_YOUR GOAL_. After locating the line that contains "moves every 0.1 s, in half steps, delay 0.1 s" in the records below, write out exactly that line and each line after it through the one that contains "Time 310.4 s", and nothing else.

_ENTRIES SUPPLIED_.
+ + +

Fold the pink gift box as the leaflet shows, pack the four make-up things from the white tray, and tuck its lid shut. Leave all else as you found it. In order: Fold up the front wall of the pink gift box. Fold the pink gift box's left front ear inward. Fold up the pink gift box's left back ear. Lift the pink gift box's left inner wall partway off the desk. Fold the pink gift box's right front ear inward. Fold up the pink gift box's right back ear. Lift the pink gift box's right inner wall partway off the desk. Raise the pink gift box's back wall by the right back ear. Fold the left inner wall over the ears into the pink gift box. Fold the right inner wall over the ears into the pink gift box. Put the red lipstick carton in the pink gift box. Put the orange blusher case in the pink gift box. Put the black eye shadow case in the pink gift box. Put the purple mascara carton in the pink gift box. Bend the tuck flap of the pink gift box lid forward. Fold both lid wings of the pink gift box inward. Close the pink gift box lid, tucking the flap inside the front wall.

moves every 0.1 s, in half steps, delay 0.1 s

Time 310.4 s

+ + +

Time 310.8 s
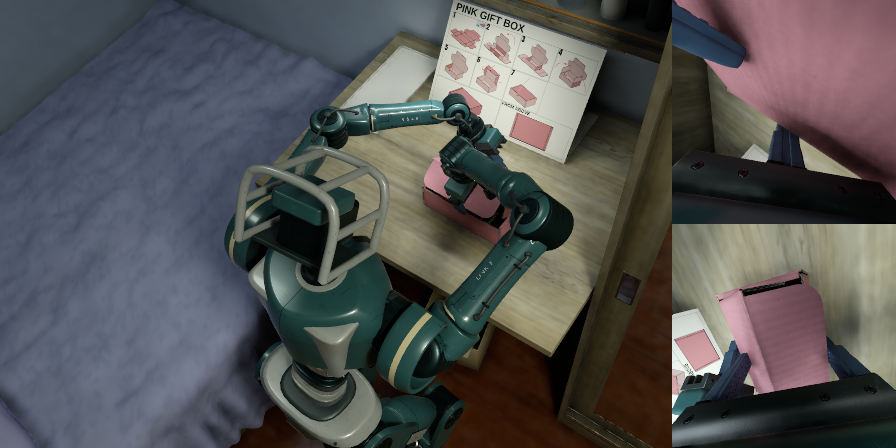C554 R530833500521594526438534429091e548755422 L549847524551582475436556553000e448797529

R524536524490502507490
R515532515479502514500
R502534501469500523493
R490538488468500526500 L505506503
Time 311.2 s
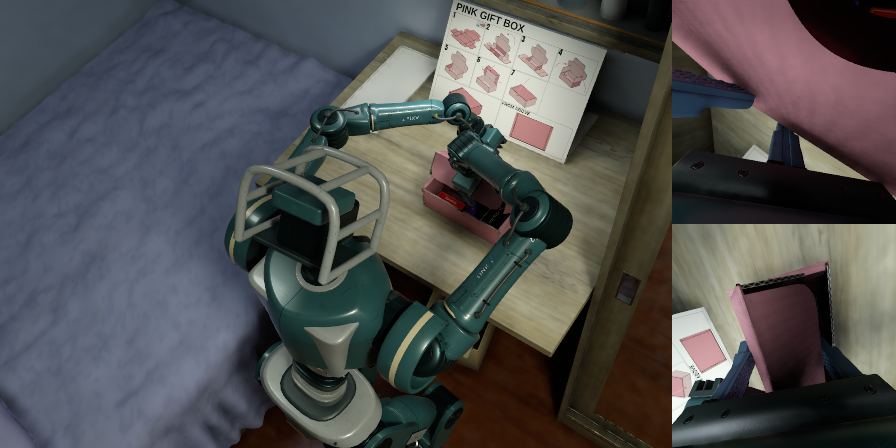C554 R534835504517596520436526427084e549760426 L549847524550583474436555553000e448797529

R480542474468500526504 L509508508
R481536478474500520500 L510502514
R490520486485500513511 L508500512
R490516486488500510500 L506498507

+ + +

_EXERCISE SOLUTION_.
moves every 0.1 s, in half steps, delay 0.1 s

Time 310.4 s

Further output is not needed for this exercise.